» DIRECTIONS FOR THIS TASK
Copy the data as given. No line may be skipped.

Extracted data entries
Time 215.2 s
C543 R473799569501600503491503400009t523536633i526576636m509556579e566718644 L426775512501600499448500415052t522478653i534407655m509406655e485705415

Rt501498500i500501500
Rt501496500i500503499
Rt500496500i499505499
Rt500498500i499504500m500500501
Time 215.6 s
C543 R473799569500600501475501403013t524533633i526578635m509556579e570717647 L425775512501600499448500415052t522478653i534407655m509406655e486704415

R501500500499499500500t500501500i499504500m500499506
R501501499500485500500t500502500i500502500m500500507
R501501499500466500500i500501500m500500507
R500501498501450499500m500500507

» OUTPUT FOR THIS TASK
Time 215.2 s
C543 R473799569501600503491503400009t523536633i526576636m509556579e566718644 L426775512501600499448500415052t522478653i534407655m509406655e485705415

Rt501498500i500501500
Rt501496500i500503499
Rt500496500i499505499
Rt500498500i499504500m500500501
Time 215.6 s
C543 R473799569500600501475501403013t524533633i526578635m509556579e570717647 L425775512501600499448500415052t522478653i534407655m509406655e486704415

R501500500499499500500t500501500i499504500m500499506
R501501499500485500500t500502500i500502500m500500507
R501501499500466500500i500501500m500500507
R500501498501450499500m500500507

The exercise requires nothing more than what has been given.